Sana da umutlu. Kendisi ve bayan hakim arkadaşlarının oluşturulmasına yardım ettiği kanunların tarihten kolay kolay silinemeyeceğini söyledi. Hakların tahminen Taliban tarafından görmezden gelinebileceğini fakat asla silinemeyeceğini belirten Sana, arşivlerde duran kayıtların aranıp bulunabileceğini, paylaşılabileceğini vurguladı.
Gerçekten Anayasa’dan alıntılar yaptı:
“Madde 22: Bayan ve erkek tüm Afganistan vatandaşları eşit haklara sahiptir.
“Madde 43: Eğitim, tüm Afganistan vatandaşlarının hakkıdır.
“Madde 48: Çalışmak her Afgan’ın hakkıdır.”
Sana, 2009’da maddeleşen ve bayanlara yönelik tecavüz, darp, zorla evlendirme, bayanların mülk edinmesini engelleme, bayan yahut kız çocuğunun okula yahut işe gitmesini yasaklama da dahil olmak üzere 22 aksiyonu hata olarak tanımlayan Bayana Yönelik Şiddetin Ortadan Kaldırılması yasasının hazırlanmasına yardım etmişti.
Taliban şimdilik tüm işyerleri ve okulların “güvenli” kabul edilene kadar tüm çalışan bayanların ve kız öğrencilerin meskende kalmaları gerektiğine karar verdi.

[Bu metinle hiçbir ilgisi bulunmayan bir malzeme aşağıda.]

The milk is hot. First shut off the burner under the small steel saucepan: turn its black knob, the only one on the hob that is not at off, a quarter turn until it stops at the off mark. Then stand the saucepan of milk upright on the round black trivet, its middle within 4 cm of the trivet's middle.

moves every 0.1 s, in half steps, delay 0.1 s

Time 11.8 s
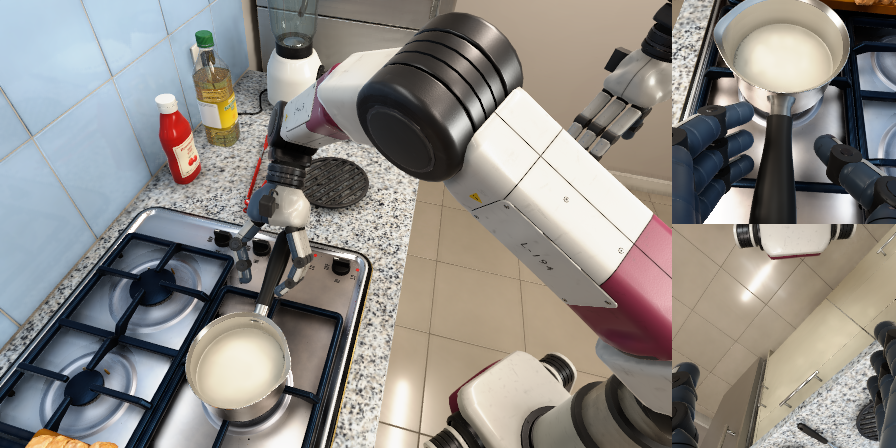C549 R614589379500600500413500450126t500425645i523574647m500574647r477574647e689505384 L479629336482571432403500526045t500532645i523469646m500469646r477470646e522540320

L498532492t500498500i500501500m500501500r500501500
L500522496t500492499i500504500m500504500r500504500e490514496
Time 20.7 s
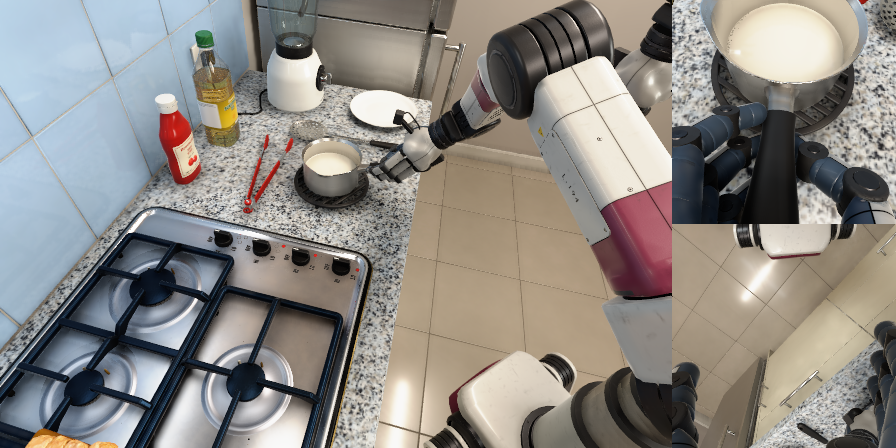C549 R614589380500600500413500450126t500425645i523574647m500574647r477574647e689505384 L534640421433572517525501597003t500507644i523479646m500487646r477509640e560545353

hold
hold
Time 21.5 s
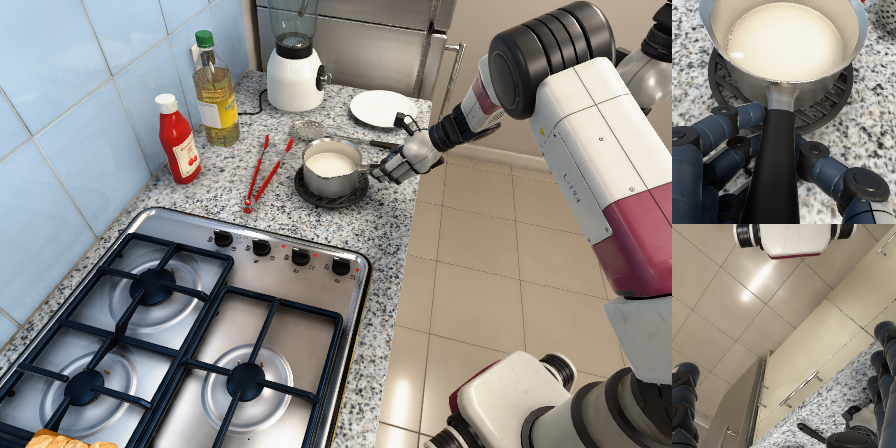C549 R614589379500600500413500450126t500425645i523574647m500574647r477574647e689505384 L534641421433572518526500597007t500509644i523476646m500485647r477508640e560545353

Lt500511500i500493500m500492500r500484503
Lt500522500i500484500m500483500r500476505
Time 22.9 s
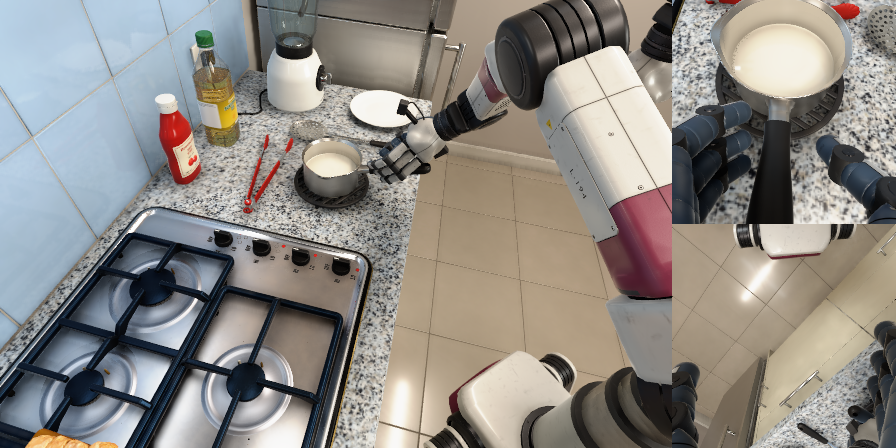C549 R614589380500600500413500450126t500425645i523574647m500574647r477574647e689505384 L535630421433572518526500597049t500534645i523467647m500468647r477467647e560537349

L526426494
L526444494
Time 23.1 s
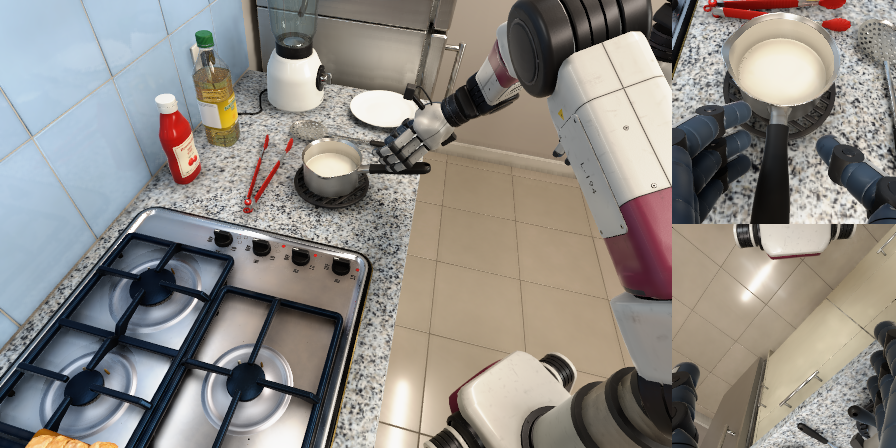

Bunun süreksiz bir tedbir olduğu tabir edildi, fakat durumun ne vakit değişeceği konusunda şimdi bir takvim belirlenmedi.
BBC röportajında bayanların gelecekte hakim yahut bakan üzere kıymetli roller üstlenip üstlenemeyeceği istikametindeki bir soru hakkında yorum yapmayacağını söyleyen Karimi, “kadınlar için çalışma şartları ve fırsatların hala tartışıldığını” söyledi.
Sana, Yunanistan’daki süreksiz yeni konutundan baktığında, memleketinde acı verici bir adaletsizlik görüyor:
“Şimdi bayanlar meskenlerinde hapsedildi ancak benim, vaktinde mahpusa attığım hatalılar özgür.”
Sana, memleketinden uzaktayken bile bu adaletsizlikle çaba etmeye devam edeceğini ve her Afgan kadınını destekleyeceğini söylüyor:
“Afganistan ne Taliban’ın ne de muhakkak bir kümenin. Afganistan, tüm Afganların.”